Section on Integrative Physiology and Metabolism and Section on Islet Cell and Regenerative Biology, Joslin Diabetes Center and Harvard Medical School, Boston, MA 02215.
In insulin resistant states such as type 2 diabetes, there is a high demand on the β-cell to synthesize and secrete insulin, which challenges the ability of the endoplasmic reticulum (ER) to synthesize and fold nascent proteins. This creates a state of ER stress that triggers a coordinated program referred to as the unfolded protein response (UPR) that attempts to restore ER homeostasis.

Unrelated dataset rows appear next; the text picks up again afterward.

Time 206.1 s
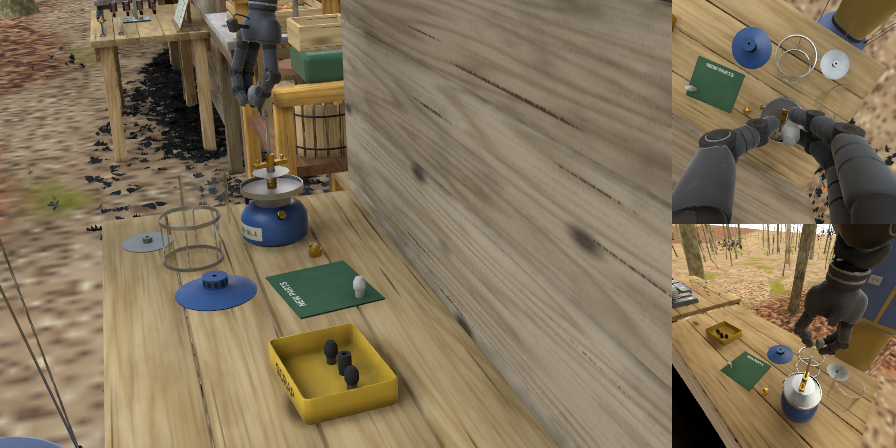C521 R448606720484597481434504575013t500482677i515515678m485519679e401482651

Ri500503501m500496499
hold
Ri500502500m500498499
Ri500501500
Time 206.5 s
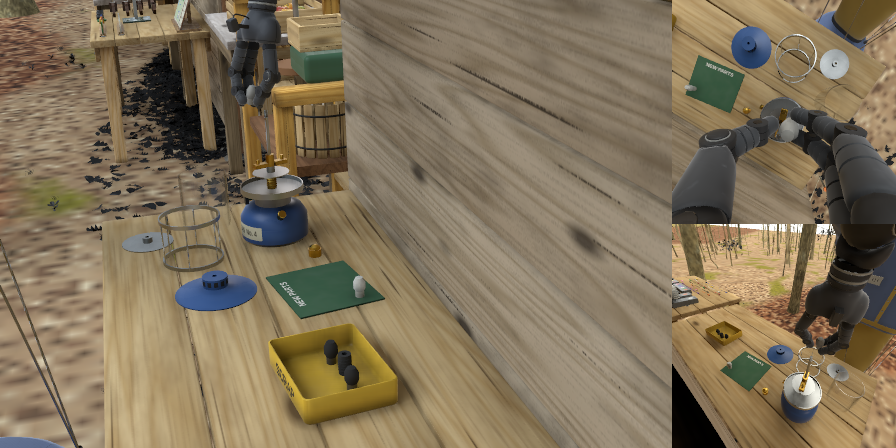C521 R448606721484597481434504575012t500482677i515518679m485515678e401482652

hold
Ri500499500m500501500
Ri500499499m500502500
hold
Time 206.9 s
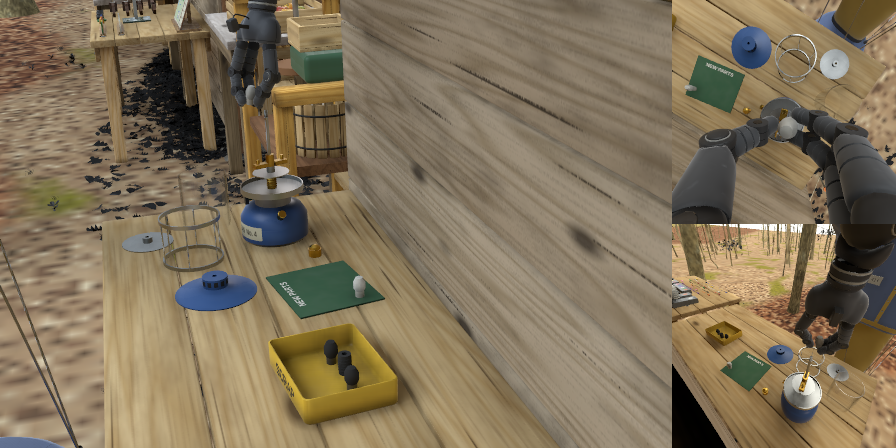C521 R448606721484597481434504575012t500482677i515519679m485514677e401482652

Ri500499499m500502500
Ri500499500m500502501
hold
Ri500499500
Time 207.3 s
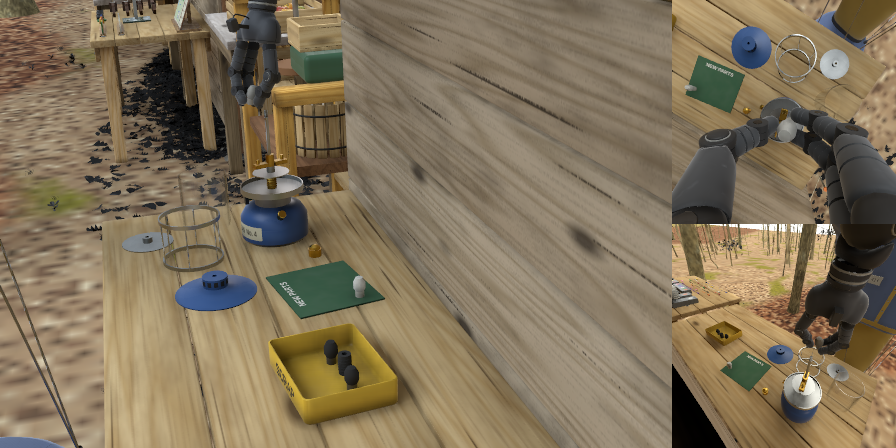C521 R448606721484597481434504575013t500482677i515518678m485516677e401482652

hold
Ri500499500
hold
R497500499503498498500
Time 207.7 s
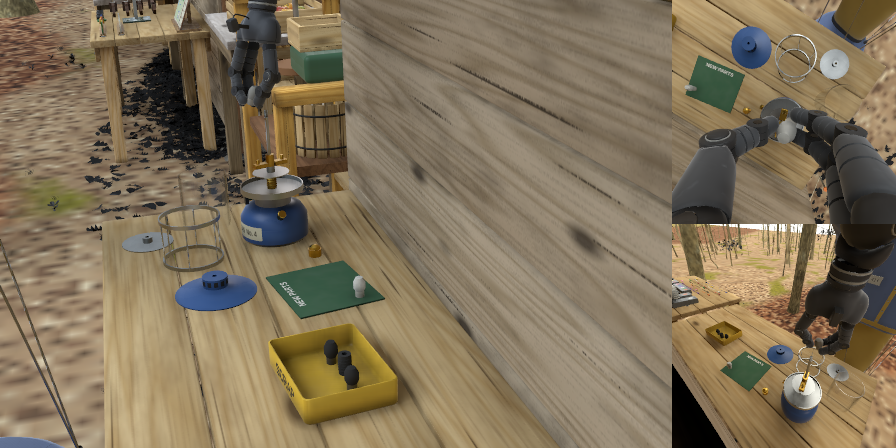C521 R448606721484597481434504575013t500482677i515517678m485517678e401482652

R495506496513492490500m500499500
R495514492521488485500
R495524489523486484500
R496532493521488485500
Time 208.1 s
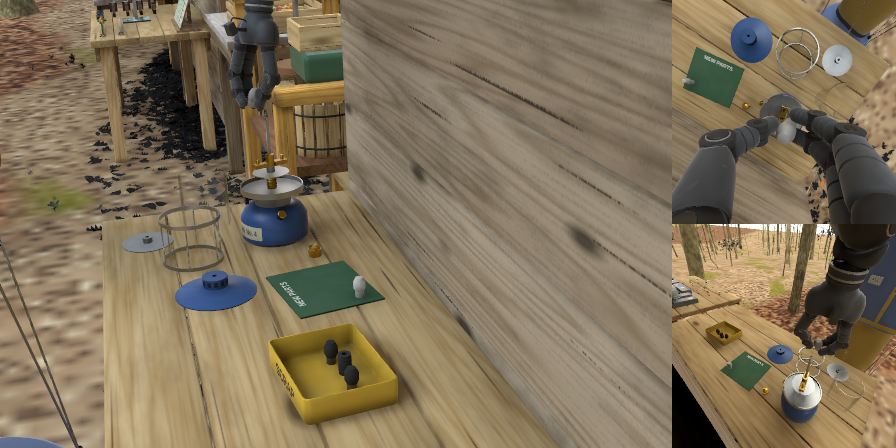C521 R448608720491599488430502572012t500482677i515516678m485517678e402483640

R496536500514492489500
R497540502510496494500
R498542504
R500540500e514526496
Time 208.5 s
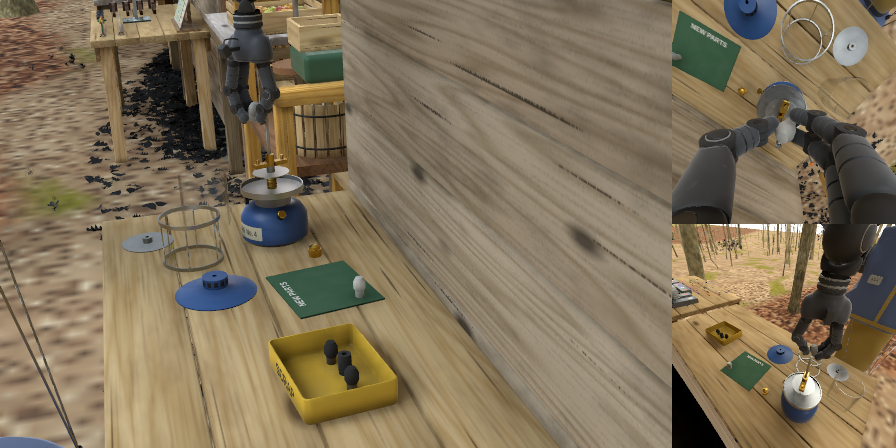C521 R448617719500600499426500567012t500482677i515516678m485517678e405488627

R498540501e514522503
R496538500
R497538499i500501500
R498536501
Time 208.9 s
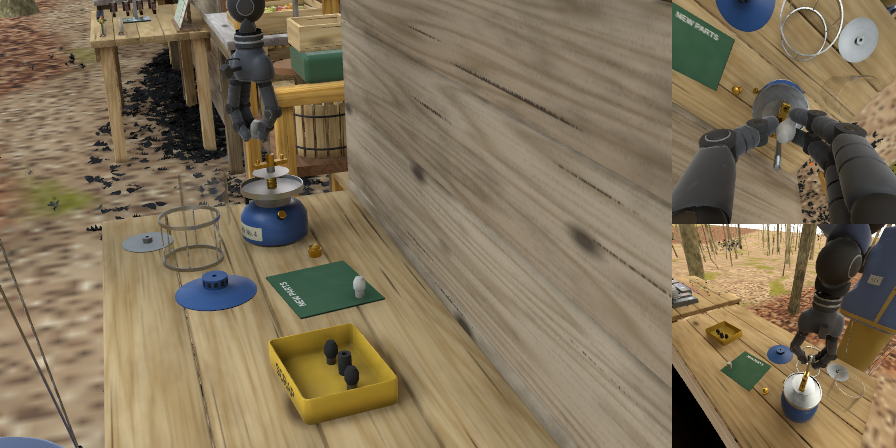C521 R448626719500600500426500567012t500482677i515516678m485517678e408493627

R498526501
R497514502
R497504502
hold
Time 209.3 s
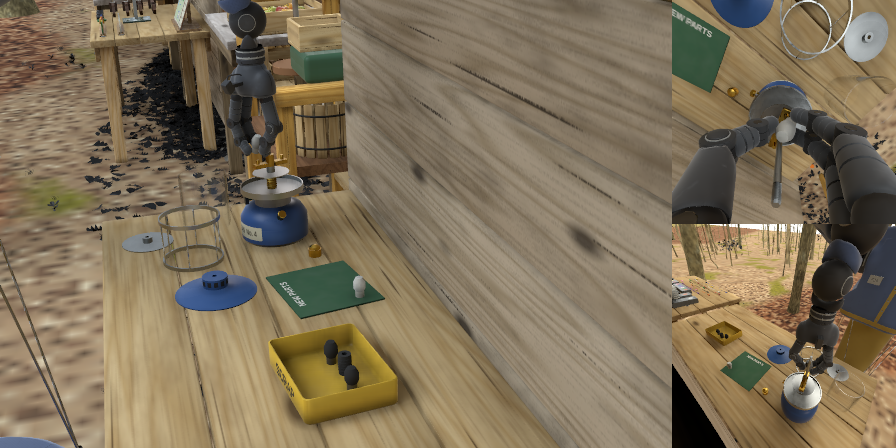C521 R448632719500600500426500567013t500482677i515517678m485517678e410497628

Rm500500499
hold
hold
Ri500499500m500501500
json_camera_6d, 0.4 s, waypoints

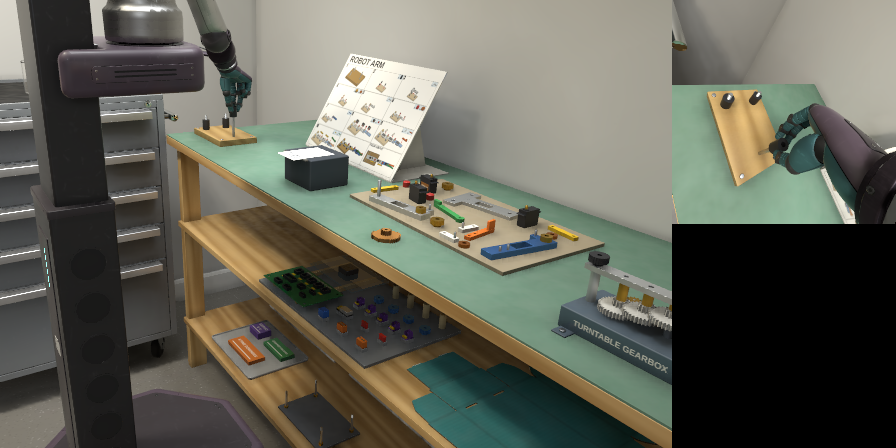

We identified a role for the p85α regulatory subunit of PI3K to modulate the UPR by promoting the nuclear localization of X-box binding protein 1, a transcription factor central to the UPR. In the present study we demonstrate that reducing p85α expression in β-cells can markedly delay the onset and severity of the diabetic phenotype observed in Akita(+/-) mice, which express a mutant insulin molecule. This is due to a decrease in activation of ER stress-dependent apoptotic pathways and a preservation of β-cell mass and function. These data demonstrate that modulation of p85α can protect pancreatic β-cells from ER stress, pointing to a potentially therapeutic target in diabetic states.